BHP sells coal mines for US$1.2 billion to Stanmore
Confirming a report in Stockhead’s Sunday newsletter, Stanmore will pay US$1.1 billion up front, another US$100 million six months after completion and a potential US$150 million milestone payment in 2024 if coal prices hold up.
The Hail Mary nature of the deal cannot be understated. At an Aussie dollar value of around $1.6 billion, it comes in at an astonishing 5.8 times Stanmore’s $280 million market cap.
Stanmore was a modest ~2.4Mtpa miner, which leveraged the famous $1 acquisition of the Isaac Plains complex in Queensland’s Bowen Basin to become a sustainable junior coal miner, primarily owned by Singapore-listed Golden Energy and Resources after a takeover in 2020.
It now becomes the steward of one of Australia’s largest coking coal businesses. BMC includes the Poitrel and South Walker Creek mines in Queensland as well as the Wards Well hard coking coal development project.
Together they can produce up to 10Mtpa of met coal, increasing Stanmore’s pro-forma production profile for FY22 by 5.6 times to 11Mtpa. Much of it is low vol pulverised coal for injection or PCI, trading near historic highs at US$273/t last week.
BHP’s 80% share of BMC – the balance is owned by Japan’s Mitsui – generated US$174 million in EBITDA in the year to September 30. But that year only captured some of the record coal prices driven by post-pandemic demand in recent months.
On its September quarter results, BMC would turn over US$1.5 billion in revenue and US$696m in EBITDA on a 100%, full year basis.
As news of the deal emerged over the weekend the key question became how would a company the size and scale of Stanmore fund such an ambitious acquisition.
A half-half mix of debt and equity was always the likely option, and Stanmore has the might of its Indonesian backers behind it on this one.
Along with US$625 million in debt, Stanmore will pull in US$600 million in an entitlement offer.
That will include a commitment for US$300 million from 75% owner GEAR, and underwriting for the other US$300 million from Sinar Mas, the Indonesian business dynasty whose member Fujanto Widjaja chairs GEAR.
“This is an exciting and transformative acquisition for Stanmore, and we are fortunate to be able to rely on the full support received from our controlling shareholders, GEAR as well as the Sinar Mas Group, to successfully execute this deal,” Stanmore CEO Marcelo Matos said.
“This transaction will see the Company become one of the leading metallurgical coal producers globally and provide Stanmore with a portfolio of tier 1 assets, with a significantly increased reserves and resources base and assets with an expected mine life exceeding 25 years production, positioning the company for substantial cashflow generation and future growth opportunities.”
“BHP have managed the BMC business competently and responsibly over the years, and as new custodians we look forward to integrating the BMC business into Stanmore with a continued focus on safety, and responsibly and sustainably producing high quality metallurgical coal products for our global customers”.
BMA has tried to sell the BMC mines for over a year, along with its Mt Arthur thermal coal pit in New South Wales.
It plans to keep the seven mines that make up its BMA alliance with Mitsubishi, which produce high quality hard coking coal, due to its conviction met coal will remain central to the steelmaking process for years to come.
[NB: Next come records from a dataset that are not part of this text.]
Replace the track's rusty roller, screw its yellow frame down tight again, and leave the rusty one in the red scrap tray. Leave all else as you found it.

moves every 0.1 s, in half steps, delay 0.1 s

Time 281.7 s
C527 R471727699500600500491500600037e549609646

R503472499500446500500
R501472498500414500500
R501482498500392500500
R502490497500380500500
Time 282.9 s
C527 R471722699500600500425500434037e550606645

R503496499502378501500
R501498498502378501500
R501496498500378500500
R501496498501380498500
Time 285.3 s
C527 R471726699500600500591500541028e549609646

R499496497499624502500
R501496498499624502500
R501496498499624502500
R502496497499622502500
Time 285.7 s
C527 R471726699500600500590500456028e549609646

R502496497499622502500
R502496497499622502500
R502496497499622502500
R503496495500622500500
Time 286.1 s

The Mt Arthur sale appears to have stalled as of late. BHP said today the review process is ongoing and it is considering all options.
The company has been trying to shave down parts of its portfolio that both it and investors do not see as ESG friendly.
The Pilbara iron ore business remains BHP’s big ticket item, but it has elevated energy metals divisions in copper and nickel, as well as the multi-billion dollar Jansen potash project in Canada into the spots once held by oil and gas and thermal coal.
Completion of the deal is expected by the middle of calendar year 2022. BHP Minerals Australia president Edgar Basto said the sale was consistent with BHP’s strategy and came in at an EV of 6.9 times EBITDA.
“As the world decarbonises, BHP is sharpening its focus on producing higher quality metallurgical coal sought after by global steelmakers to help increase efficiency and lower emissions,” he said.
“South Walker Creek and Poitrel are well-run assets that have been an important part of our portfolio for many years and we are grateful for their contribution to BHP.”
“Under this agreement, BMC will transition to Stanmore Resources, an ASX-listed company that has established relationships with Traditional Owners and strong engagement with their workforce and local communities.”
“Stanmore Resources share our focus on safety performance and culture and support Australia’s commitments under the Paris Agreement.”